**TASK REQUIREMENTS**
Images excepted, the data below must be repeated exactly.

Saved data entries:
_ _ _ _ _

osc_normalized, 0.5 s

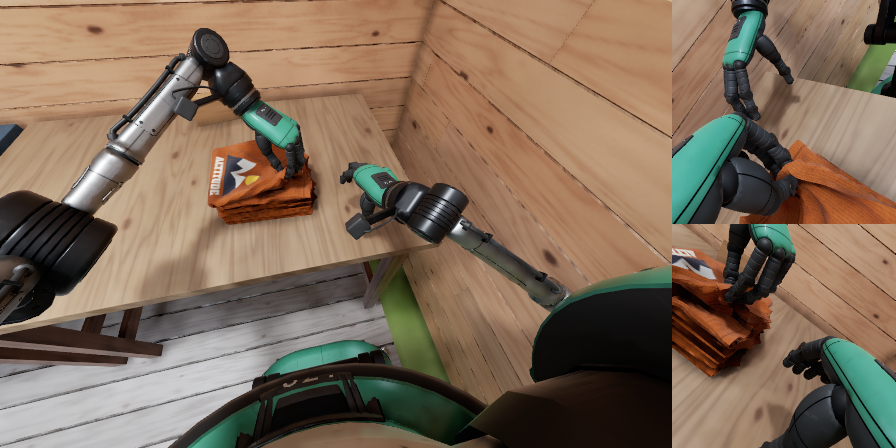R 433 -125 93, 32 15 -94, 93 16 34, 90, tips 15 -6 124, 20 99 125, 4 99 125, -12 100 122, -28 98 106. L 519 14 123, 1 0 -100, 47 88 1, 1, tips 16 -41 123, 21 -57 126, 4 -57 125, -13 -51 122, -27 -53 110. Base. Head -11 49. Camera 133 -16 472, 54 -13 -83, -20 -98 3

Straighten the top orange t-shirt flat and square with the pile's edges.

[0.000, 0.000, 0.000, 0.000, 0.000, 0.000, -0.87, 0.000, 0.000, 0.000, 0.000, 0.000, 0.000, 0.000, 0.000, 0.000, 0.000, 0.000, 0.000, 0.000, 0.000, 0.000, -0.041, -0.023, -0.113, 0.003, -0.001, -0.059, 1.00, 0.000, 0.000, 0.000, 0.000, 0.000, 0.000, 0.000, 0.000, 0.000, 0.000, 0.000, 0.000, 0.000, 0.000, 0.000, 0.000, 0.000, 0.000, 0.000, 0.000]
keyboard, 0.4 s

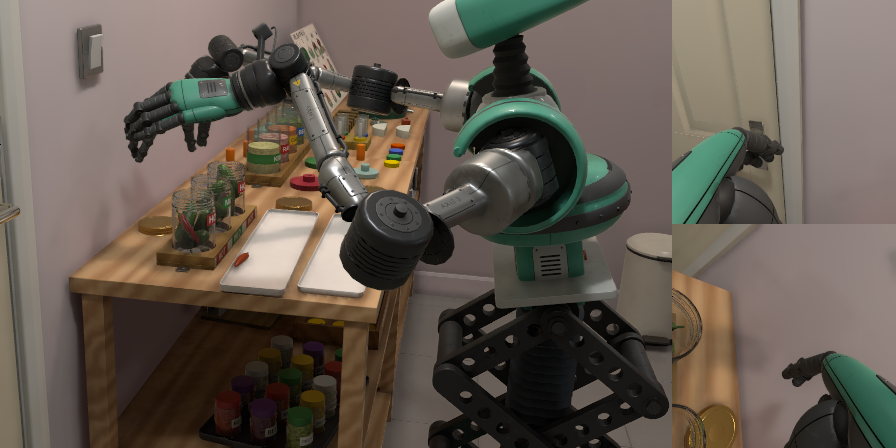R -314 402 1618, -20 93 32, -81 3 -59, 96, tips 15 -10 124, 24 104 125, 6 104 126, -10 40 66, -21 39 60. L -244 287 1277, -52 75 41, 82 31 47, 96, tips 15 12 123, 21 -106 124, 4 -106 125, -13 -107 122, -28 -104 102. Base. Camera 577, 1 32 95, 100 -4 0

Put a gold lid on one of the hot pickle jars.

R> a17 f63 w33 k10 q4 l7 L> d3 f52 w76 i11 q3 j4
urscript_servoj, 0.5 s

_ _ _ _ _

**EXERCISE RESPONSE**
osc_normalized, 0.5 s

R 433 -125 93, 32 15 -94, 93 16 34, 90, tips 15 -6 124, 20 99 125, 4 99 125, -12 100 122, -28 98 106. L 519 14 123, 1 0 -100, 47 88 1, 1, tips 16 -41 123, 21 -57 126, 4 -57 125, -13 -51 122, -27 -53 110. Base. Head -11 49. Camera 133 -16 472, 54 -13 -83, -20 -98 3

Straighten the top orange t-shirt flat and square with the pile's edges.

[0.000, 0.000, 0.000, 0.000, 0.000, 0.000, -0.87, 0.000, 0.000, 0.000, 0.000, 0.000, 0.000, 0.000, 0.000, 0.000, 0.000, 0.000, 0.000, 0.000, 0.000, 0.000, -0.041, -0.023, -0.113, 0.003, -0.001, -0.059, 1.00, 0.000, 0.000, 0.000, 0.000, 0.000, 0.000, 0.000, 0.000, 0.000, 0.000, 0.000, 0.000, 0.000, 0.000, 0.000, 0.000, 0.000, 0.000, 0.000, 0.000]
keyboard, 0.4 s

R -314 402 1618, -20 93 32, -81 3 -59, 96, tips 15 -10 124, 24 104 125, 6 104 126, -10 40 66, -21 39 60. L -244 287 1277, -52 75 41, 82 31 47, 96, tips 15 12 123, 21 -106 124, 4 -106 125, -13 -107 122, -28 -104 102. Base. Camera 577, 1 32 95, 100 -4 0

Put a gold lid on one of the hot pickle jars.

R> a17 f63 w33 k10 q4 l7 L> d3 f52 w76 i11 q3 j4
urscript_servoj, 0.5 s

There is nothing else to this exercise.